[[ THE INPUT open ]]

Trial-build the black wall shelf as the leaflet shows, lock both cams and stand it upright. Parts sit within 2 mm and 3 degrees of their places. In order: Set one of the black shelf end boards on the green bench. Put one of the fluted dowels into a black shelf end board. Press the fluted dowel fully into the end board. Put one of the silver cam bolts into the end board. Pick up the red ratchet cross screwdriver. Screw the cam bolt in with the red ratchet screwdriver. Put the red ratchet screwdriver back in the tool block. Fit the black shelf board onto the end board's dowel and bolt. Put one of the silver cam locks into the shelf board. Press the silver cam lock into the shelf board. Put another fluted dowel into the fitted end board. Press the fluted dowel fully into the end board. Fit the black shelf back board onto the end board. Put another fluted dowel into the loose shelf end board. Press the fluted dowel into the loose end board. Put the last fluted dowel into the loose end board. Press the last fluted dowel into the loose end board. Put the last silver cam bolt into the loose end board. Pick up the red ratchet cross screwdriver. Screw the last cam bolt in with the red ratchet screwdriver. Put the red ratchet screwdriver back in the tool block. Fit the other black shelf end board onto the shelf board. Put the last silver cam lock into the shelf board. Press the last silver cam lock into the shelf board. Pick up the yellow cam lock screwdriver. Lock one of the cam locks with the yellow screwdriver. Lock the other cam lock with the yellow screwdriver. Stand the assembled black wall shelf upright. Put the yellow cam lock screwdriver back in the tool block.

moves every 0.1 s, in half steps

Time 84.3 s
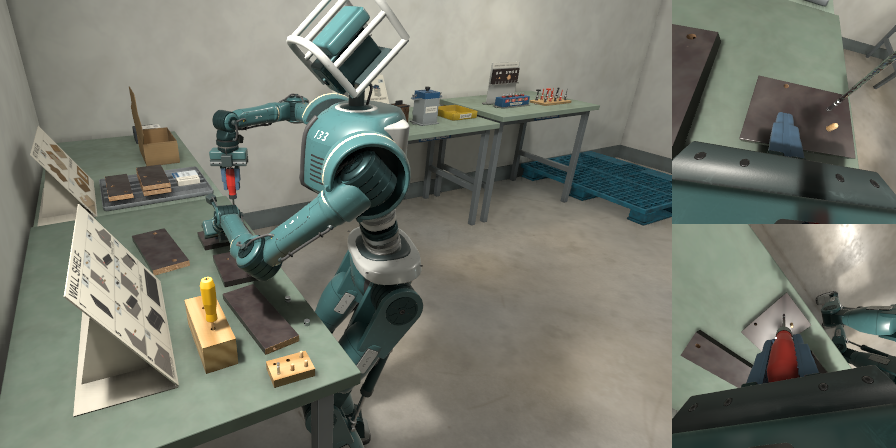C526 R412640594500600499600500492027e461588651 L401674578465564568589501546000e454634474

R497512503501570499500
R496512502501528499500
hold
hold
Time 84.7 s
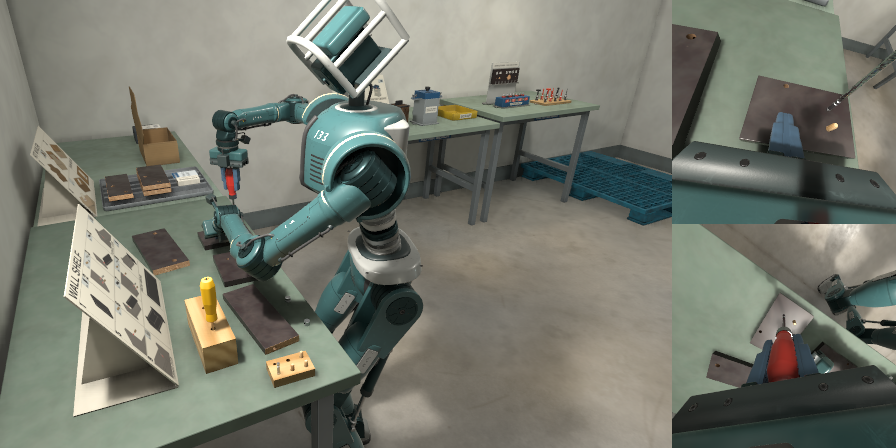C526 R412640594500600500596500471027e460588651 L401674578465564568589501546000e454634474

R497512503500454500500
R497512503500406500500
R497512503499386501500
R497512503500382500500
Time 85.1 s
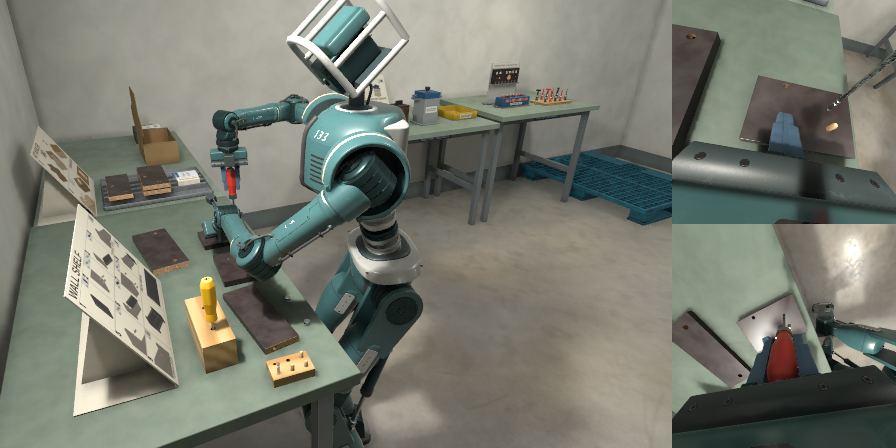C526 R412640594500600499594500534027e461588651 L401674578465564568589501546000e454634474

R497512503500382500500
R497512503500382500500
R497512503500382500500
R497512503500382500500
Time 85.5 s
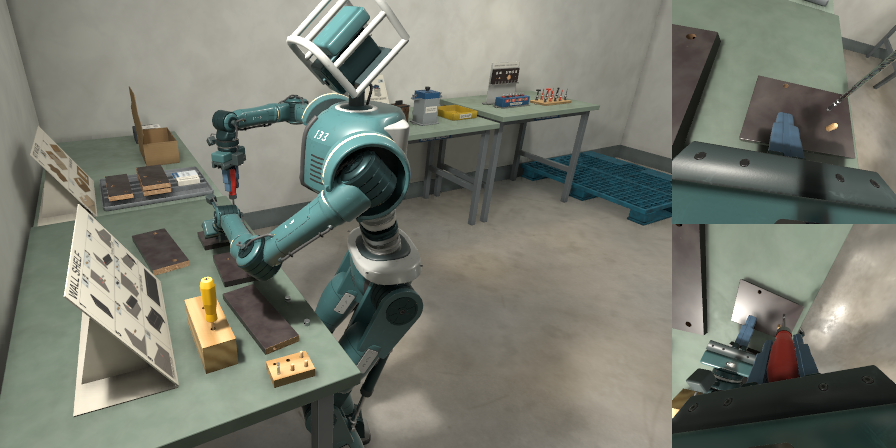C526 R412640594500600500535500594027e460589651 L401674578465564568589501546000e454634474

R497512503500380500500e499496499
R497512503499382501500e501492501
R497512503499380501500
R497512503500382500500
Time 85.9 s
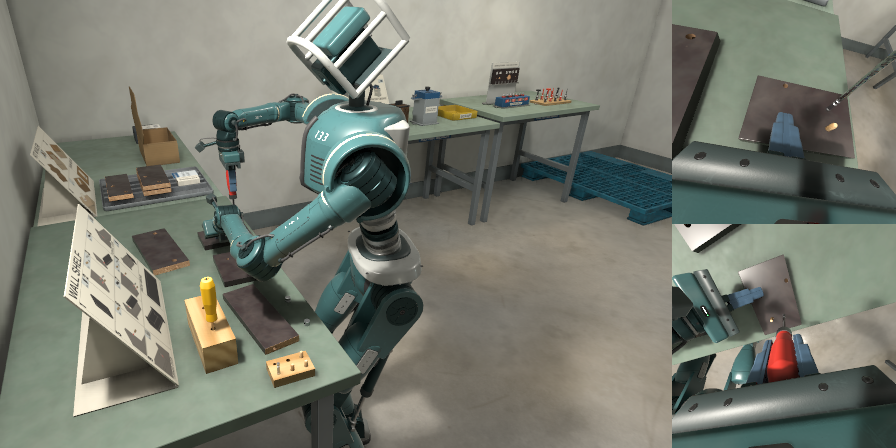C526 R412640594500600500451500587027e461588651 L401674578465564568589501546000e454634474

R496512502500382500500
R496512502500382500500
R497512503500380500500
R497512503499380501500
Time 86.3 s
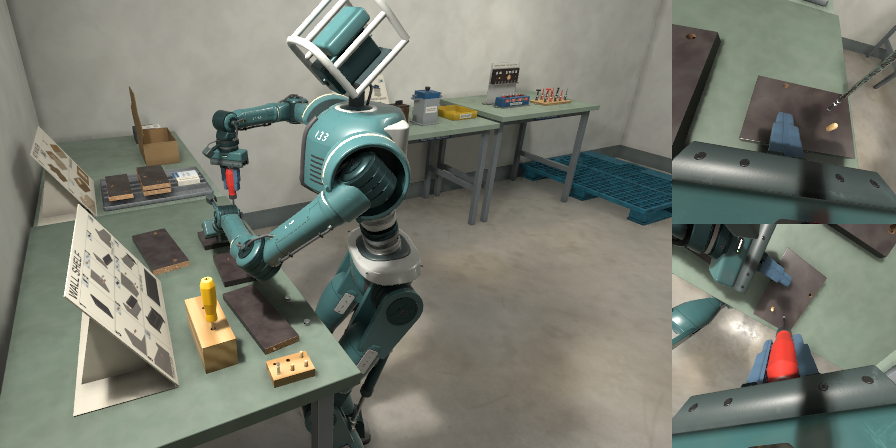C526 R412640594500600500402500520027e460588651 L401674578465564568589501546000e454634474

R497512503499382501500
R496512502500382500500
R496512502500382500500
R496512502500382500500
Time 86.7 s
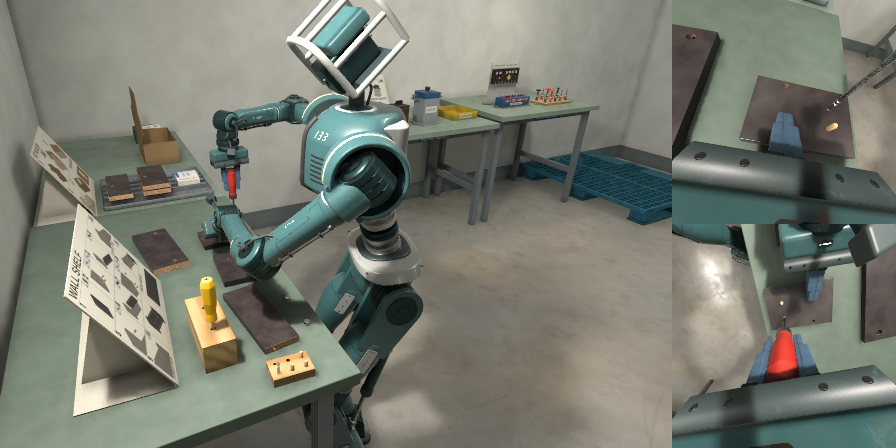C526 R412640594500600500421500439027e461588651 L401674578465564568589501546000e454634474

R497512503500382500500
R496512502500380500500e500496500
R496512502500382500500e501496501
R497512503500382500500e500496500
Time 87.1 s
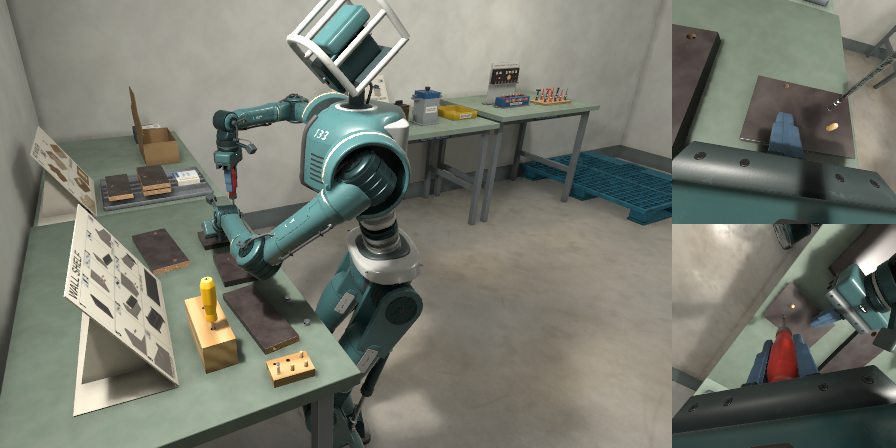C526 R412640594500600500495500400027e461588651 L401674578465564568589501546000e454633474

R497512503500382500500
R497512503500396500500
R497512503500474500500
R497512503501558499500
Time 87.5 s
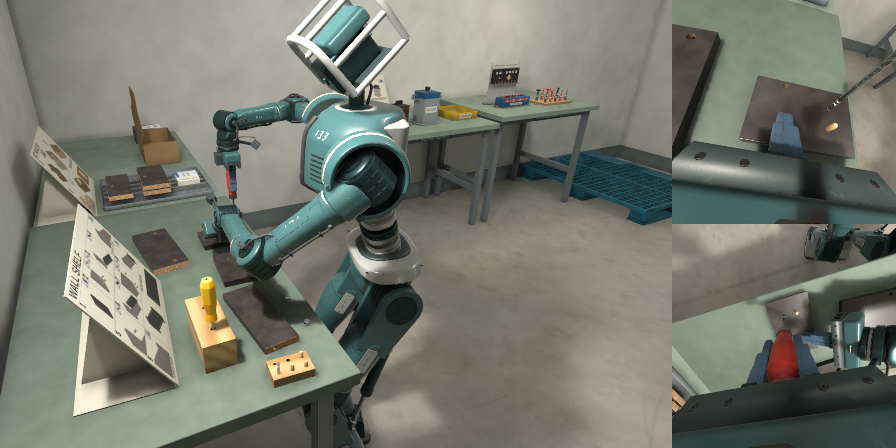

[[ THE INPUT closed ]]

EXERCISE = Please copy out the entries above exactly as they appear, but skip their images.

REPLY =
Trial-build the black wall shelf as the leaflet shows, lock both cams and stand it upright. Parts sit within 2 mm and 3 degrees of their places. In order: Set one of the black shelf end boards on the green bench. Put one of the fluted dowels into a black shelf end board. Press the fluted dowel fully into the end board. Put one of the silver cam bolts into the end board. Pick up the red ratchet cross screwdriver. Screw the cam bolt in with the red ratchet screwdriver. Put the red ratchet screwdriver back in the tool block. Fit the black shelf board onto the end board's dowel and bolt. Put one of the silver cam locks into the shelf board. Press the silver cam lock into the shelf board. Put another fluted dowel into the fitted end board. Press the fluted dowel fully into the end board. Fit the black shelf back board onto the end board. Put another fluted dowel into the loose shelf end board. Press the fluted dowel into the loose end board. Put the last fluted dowel into the loose end board. Press the last fluted dowel into the loose end board. Put the last silver cam bolt into the loose end board. Pick up the red ratchet cross screwdriver. Screw the last cam bolt in with the red ratchet screwdriver. Put the red ratchet screwdriver back in the tool block. Fit the other black shelf end board onto the shelf board. Put the last silver cam lock into the shelf board. Press the last silver cam lock into the shelf board. Pick up the yellow cam lock screwdriver. Lock one of the cam locks with the yellow screwdriver. Lock the other cam lock with the yellow screwdriver. Stand the assembled black wall shelf upright. Put the yellow cam lock screwdriver back in the tool block.

moves every 0.1 s, in half steps

Time 84.3 s
C526 R412640594500600499600500492027e461588651 L401674578465564568589501546000e454634474

R497512503501570499500
R496512502501528499500
hold
hold
Time 84.7 s
C526 R412640594500600500596500471027e460588651 L401674578465564568589501546000e454634474

R497512503500454500500
R497512503500406500500
R497512503499386501500
R497512503500382500500
Time 85.1 s
C526 R412640594500600499594500534027e461588651 L401674578465564568589501546000e454634474

R497512503500382500500
R497512503500382500500
R497512503500382500500
R497512503500382500500
Time 85.5 s
C526 R412640594500600500535500594027e460589651 L401674578465564568589501546000e454634474

R497512503500380500500e499496499
R497512503499382501500e501492501
R497512503499380501500
R497512503500382500500
Time 85.9 s
C526 R412640594500600500451500587027e461588651 L401674578465564568589501546000e454634474

R496512502500382500500
R496512502500382500500
R497512503500380500500
R497512503499380501500
Time 86.3 s
C526 R412640594500600500402500520027e460588651 L401674578465564568589501546000e454634474

R497512503499382501500
R496512502500382500500
R496512502500382500500
R496512502500382500500
Time 86.7 s
C526 R412640594500600500421500439027e461588651 L401674578465564568589501546000e454634474

R497512503500382500500
R496512502500380500500e500496500
R496512502500382500500e501496501
R497512503500382500500e500496500
Time 87.1 s
C526 R412640594500600500495500400027e461588651 L401674578465564568589501546000e454633474

R497512503500382500500
R497512503500396500500
R497512503500474500500
R497512503501558499500
Time 87.5 s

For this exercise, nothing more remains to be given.